"Sleep Now in the Fire" - Rage Against the Machine
There seems to be a glimmer of recognition out there that what is going on in the global economy is much more profound than a run of the mill recession -- even a quite severe one. Pundits finally seem to be grasping that the western economies are in a box from which escape will not be easy. Beyond that though, the prescriptions for recovery seem to be wanting. Thomas Friedman gives us the classic upper middle class striver solution -- study harder, work harder, be more productive. This is something that Friedman's professional class readers will intuitively relate to -- they are people who think of themselves as winners in a world of competition, people who got into the best colleges, law schools, medical schools, business schools -- people who became partners at big law firms and investment firms and the like. It is inconceivable to many of these folks that they, too, could somehow be rendered obsolete, that a world of unbridled competition, one in which their professions cease to be protected by licensing and state and international boundaries, is one where they might just be another superfluous and overpaid bit of personnel.
Nouriel Roubini weighs in with a similarly themed column, one that has more intellectual weight than Friedman's. but seems in the end to have a similar conclusion. And Joe Nocera looks to the forces of commerce to save us -- asking plaintively "what is business waiting for?" I've actually liked Nocera's early work as an opinion columnist, but this seems silly. Business is going to hire people when there is sufficient demand to buy that which workers produce -- individual firms are not going to waste money investing in workers who produce products or services that will not be purchased. Stimulating such demand must in the end fall to government.

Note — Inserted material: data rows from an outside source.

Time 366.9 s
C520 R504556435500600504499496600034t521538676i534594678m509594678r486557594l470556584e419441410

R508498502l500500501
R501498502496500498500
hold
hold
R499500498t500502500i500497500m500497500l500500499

(One false premise in Friedman's column and one reflected in much of current opinion is that the American social safety net is unsustainable. It's not. Unlike some of our European counterparts, we have a revenue problem, not a problem with overly generous common provisions to the citizenry. And, as Warren Buffet so ably pointed out, we have an easy solution to our revenue problems.)
The next "big idea" we need on the political/economic spectrum is one that helps get us through this moment of massive deleveraging and dislocation, while moving us toward some sort of equilibrium in terms of economic power. A world in which capital has its way virtually all of the time is simply not a world any of us should want to live in -- and all of the study and hard work and skills building is never going to change that.
Or as Thomas Frank put it far better than I can, praying to the God that sucked is always going to be an act of futile obeisance.